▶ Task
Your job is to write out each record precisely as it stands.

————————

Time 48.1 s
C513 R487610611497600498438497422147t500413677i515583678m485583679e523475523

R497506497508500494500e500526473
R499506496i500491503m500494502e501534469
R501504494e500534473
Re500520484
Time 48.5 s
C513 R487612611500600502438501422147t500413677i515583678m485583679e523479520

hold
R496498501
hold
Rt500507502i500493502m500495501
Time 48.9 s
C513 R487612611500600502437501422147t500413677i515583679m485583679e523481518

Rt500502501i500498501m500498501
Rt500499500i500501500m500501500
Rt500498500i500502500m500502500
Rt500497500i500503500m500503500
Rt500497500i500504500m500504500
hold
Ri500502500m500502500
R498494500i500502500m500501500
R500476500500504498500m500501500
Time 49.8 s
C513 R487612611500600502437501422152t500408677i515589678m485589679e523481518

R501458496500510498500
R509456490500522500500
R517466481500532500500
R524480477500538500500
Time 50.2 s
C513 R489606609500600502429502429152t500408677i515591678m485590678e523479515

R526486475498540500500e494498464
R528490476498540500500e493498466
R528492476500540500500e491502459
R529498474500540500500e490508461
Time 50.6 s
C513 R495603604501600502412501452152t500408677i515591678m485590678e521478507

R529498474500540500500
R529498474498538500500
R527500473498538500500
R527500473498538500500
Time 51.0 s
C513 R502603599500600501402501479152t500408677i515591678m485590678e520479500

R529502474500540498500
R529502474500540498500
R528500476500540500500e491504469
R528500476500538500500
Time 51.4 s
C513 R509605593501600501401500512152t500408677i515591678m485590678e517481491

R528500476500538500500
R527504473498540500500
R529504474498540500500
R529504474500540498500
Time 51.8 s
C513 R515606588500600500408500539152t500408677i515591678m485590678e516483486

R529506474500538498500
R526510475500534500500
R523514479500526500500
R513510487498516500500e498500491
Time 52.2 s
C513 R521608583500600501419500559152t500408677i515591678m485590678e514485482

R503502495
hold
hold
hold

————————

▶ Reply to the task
Time 48.1 s
C513 R487610611497600498438497422147t500413677i515583678m485583679e523475523

R497506497508500494500e500526473
R499506496i500491503m500494502e501534469
R501504494e500534473
Re500520484
Time 48.5 s
C513 R487612611500600502438501422147t500413677i515583678m485583679e523479520

hold
R496498501
hold
Rt500507502i500493502m500495501
Time 48.9 s
C513 R487612611500600502437501422147t500413677i515583679m485583679e523481518

Rt500502501i500498501m500498501
Rt500499500i500501500m500501500
Rt500498500i500502500m500502500
Rt500497500i500503500m500503500
Rt500497500i500504500m500504500
hold
Ri500502500m500502500
R498494500i500502500m500501500
R500476500500504498500m500501500
Time 49.8 s
C513 R487612611500600502437501422152t500408677i515589678m485589679e523481518

R501458496500510498500
R509456490500522500500
R517466481500532500500
R524480477500538500500
Time 50.2 s
C513 R489606609500600502429502429152t500408677i515591678m485590678e523479515

R526486475498540500500e494498464
R528490476498540500500e493498466
R528492476500540500500e491502459
R529498474500540500500e490508461
Time 50.6 s
C513 R495603604501600502412501452152t500408677i515591678m485590678e521478507

R529498474500540500500
R529498474498538500500
R527500473498538500500
R527500473498538500500
Time 51.0 s
C513 R502603599500600501402501479152t500408677i515591678m485590678e520479500

R529502474500540498500
R529502474500540498500
R528500476500540500500e491504469
R528500476500538500500
Time 51.4 s
C513 R509605593501600501401500512152t500408677i515591678m485590678e517481491

R528500476500538500500
R527504473498540500500
R529504474498540500500
R529504474500540498500
Time 51.8 s
C513 R515606588500600500408500539152t500408677i515591678m485590678e516483486

R529506474500538498500
R526510475500534500500
R523514479500526500500
R513510487498516500500e498500491
Time 52.2 s
C513 R521608583500600501419500559152t500408677i515591678m485590678e514485482

R503502495
hold
hold
hold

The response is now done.